Drain and Rinse: After soaking, drain and rinse the lentils thoroughly.
Blend the Ingredients:
Blend the Lentils: Place the soaked lentils in a blender or food processor and blend until smooth.
Add the Flax Seeds: Add flax seeds, ground coriander, baking powder, turmeric, salt, and psyllium seeds. Pulse until well combined.
Incorporate the Liquids: Gradually add 350 ml water, olive oil, and lemon juice while blending until you achieve a smooth, thick batter.
Rest the Batter:
Let the Batter Thicken: Allow the mixture to sit for about 10-15 minutes for the psyllium and flax seeds to absorb the liquid and help bind the batter.
Preheat the Oven:
Preheat: Set your oven to 180°C (350°F).
Bake the Bread:
Prepare a Baking Tin: Grease or line a loaf tin with parchment paper.
Pour the Batter: Pour the lentil mixture into the prepared tin and smooth the top.
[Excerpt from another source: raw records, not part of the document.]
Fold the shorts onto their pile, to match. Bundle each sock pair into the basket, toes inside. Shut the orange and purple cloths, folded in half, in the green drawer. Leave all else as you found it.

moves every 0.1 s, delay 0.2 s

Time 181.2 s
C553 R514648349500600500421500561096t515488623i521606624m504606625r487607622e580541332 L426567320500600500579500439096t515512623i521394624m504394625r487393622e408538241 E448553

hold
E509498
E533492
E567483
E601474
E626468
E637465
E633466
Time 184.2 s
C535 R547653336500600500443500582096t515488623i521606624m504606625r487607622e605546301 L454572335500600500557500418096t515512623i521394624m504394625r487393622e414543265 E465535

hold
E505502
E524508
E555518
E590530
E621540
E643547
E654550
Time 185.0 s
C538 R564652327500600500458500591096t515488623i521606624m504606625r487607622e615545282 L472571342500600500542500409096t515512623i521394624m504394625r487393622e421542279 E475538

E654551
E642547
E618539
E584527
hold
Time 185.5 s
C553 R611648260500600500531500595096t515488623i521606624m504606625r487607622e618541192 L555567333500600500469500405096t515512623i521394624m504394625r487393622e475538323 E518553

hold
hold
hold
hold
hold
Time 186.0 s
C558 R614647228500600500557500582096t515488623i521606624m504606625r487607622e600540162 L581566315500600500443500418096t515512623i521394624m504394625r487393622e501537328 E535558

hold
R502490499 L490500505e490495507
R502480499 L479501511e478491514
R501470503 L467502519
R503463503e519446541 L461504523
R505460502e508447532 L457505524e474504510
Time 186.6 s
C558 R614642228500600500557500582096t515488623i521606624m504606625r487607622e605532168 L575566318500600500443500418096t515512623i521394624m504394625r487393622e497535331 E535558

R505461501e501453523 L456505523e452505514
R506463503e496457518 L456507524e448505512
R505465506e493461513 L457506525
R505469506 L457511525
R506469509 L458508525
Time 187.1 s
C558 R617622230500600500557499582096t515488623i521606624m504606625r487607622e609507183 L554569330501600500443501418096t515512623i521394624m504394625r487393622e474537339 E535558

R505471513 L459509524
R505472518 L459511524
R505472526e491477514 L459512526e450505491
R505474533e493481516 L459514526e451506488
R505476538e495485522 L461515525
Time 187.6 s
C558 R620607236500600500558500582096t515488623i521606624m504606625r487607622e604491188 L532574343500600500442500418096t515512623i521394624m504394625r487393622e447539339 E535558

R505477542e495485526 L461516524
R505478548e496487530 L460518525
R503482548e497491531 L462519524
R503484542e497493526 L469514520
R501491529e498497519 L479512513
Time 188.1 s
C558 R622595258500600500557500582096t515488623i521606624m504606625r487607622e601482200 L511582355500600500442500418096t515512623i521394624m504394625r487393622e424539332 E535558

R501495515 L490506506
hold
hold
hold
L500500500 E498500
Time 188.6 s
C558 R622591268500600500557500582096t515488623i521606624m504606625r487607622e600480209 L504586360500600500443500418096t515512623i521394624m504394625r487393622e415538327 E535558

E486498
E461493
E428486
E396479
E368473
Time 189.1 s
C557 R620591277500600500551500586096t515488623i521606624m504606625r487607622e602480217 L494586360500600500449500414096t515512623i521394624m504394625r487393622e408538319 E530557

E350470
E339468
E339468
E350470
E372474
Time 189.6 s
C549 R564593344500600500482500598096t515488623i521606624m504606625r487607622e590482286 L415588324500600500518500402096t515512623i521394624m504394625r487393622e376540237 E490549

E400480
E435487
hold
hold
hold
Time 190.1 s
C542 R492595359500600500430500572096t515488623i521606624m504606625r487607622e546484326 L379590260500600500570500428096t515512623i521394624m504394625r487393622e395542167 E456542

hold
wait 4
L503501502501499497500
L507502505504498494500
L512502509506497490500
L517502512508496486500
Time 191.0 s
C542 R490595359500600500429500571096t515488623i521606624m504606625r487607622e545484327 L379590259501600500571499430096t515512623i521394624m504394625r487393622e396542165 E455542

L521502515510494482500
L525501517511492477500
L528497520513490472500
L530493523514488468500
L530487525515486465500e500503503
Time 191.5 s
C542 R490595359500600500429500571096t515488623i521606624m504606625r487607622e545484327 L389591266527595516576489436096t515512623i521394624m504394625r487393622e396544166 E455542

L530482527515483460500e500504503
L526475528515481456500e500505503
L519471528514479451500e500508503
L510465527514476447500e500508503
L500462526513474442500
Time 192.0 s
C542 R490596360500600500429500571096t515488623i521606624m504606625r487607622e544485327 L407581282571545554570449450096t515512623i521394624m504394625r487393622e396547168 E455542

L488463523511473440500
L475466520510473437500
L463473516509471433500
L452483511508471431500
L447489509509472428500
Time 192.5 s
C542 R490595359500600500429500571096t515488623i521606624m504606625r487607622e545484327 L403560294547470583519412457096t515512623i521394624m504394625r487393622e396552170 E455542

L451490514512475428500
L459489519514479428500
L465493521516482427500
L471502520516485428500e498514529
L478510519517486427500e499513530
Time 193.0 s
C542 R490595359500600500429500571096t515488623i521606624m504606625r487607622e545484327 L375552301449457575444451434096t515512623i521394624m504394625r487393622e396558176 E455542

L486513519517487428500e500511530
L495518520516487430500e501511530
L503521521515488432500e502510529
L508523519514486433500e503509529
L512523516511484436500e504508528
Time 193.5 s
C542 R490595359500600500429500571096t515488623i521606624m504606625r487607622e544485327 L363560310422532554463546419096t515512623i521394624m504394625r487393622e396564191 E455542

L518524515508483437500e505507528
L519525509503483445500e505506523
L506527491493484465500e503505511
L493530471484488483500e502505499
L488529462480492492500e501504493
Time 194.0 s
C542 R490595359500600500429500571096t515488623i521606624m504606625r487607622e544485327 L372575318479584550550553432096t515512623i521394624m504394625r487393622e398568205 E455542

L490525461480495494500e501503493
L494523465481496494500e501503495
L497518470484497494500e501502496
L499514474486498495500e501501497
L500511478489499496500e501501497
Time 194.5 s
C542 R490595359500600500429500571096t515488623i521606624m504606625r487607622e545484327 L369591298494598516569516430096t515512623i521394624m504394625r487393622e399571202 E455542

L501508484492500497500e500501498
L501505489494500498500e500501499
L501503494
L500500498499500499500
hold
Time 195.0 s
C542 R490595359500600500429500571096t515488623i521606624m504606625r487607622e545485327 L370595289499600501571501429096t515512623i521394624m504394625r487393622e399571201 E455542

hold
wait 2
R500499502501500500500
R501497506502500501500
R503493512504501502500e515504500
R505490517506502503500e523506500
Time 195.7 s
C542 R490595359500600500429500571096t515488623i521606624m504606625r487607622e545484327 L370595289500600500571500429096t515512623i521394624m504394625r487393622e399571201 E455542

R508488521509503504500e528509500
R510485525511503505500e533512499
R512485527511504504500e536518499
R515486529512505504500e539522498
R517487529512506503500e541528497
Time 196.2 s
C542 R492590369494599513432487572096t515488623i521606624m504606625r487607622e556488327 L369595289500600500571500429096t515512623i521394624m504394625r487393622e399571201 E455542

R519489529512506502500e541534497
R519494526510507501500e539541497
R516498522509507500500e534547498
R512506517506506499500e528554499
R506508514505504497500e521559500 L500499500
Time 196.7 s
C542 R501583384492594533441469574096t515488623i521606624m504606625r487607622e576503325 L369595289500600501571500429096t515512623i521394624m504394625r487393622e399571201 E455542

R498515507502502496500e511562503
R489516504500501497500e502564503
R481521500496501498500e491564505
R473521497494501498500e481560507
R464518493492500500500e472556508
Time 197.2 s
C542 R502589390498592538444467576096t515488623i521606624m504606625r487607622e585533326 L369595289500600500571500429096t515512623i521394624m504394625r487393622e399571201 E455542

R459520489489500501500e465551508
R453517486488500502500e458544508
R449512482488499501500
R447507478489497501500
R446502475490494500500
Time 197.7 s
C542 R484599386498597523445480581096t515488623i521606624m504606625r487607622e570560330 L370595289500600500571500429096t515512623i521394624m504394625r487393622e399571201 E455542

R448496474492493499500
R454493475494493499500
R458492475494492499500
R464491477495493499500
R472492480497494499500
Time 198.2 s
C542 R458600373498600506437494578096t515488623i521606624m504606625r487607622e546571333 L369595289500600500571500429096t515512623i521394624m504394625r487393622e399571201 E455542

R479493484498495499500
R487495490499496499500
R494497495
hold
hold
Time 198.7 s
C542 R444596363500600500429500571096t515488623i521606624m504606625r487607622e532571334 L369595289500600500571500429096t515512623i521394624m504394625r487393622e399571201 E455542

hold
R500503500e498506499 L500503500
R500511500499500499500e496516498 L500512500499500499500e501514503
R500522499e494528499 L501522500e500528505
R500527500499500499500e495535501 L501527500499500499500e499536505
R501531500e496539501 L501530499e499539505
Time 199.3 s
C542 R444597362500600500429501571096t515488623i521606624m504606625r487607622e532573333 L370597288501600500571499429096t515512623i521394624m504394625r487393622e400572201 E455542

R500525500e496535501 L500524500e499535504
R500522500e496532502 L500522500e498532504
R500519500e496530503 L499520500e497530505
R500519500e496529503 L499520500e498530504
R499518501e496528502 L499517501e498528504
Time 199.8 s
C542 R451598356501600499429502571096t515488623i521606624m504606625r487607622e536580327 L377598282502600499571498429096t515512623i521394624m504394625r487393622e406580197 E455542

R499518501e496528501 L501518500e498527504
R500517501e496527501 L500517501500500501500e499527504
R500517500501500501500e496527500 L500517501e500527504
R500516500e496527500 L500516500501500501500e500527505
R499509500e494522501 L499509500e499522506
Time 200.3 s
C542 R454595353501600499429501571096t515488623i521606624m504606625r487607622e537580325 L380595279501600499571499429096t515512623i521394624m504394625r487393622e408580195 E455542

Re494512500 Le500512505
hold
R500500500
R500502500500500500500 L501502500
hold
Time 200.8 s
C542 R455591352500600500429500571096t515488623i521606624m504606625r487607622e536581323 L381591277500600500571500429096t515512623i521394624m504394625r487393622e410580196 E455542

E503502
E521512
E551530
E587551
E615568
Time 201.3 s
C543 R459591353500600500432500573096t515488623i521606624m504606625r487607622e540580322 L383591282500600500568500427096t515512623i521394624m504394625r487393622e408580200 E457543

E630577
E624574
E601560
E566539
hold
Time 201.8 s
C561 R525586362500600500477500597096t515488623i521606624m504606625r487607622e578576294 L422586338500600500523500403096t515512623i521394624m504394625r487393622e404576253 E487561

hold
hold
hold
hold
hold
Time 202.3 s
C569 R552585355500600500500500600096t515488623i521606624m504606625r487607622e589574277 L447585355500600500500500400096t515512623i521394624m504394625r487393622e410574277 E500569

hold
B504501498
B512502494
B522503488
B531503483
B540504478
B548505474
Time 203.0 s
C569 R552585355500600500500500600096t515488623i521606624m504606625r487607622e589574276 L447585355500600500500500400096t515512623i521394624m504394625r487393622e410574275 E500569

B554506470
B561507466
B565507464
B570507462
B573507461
Bake: Place in the oven and bake for 45-60 minutes, or until firm to the touch and golden brown on top. Test with a toothpick; it should come out clean when done.
Cool and Serve:
Cool: Allow the bread to cool in the tin for 10 minutes, then transfer to a wire rack to cool completely.
Slice and Serve: Once fully cooled, slice the bread and enjoy with your favorite spreads or toppings.
Serving Suggestions:
Enjoy with a dollop of hummus or avocado.
Serve alongside soups or salads for a complete meal.
Top with your favorite cheese or spreads for a tasty snack.
Cooking Tips:
Soaking Lentils: Ensure lentils are well-soaked to achieve a smooth batter.
Blending: Blend lentils thoroughly for a smooth and consistent texture.
Testing for Doneness: The bread should be golden brown and firm. A toothpick inserted in the center should come out clean.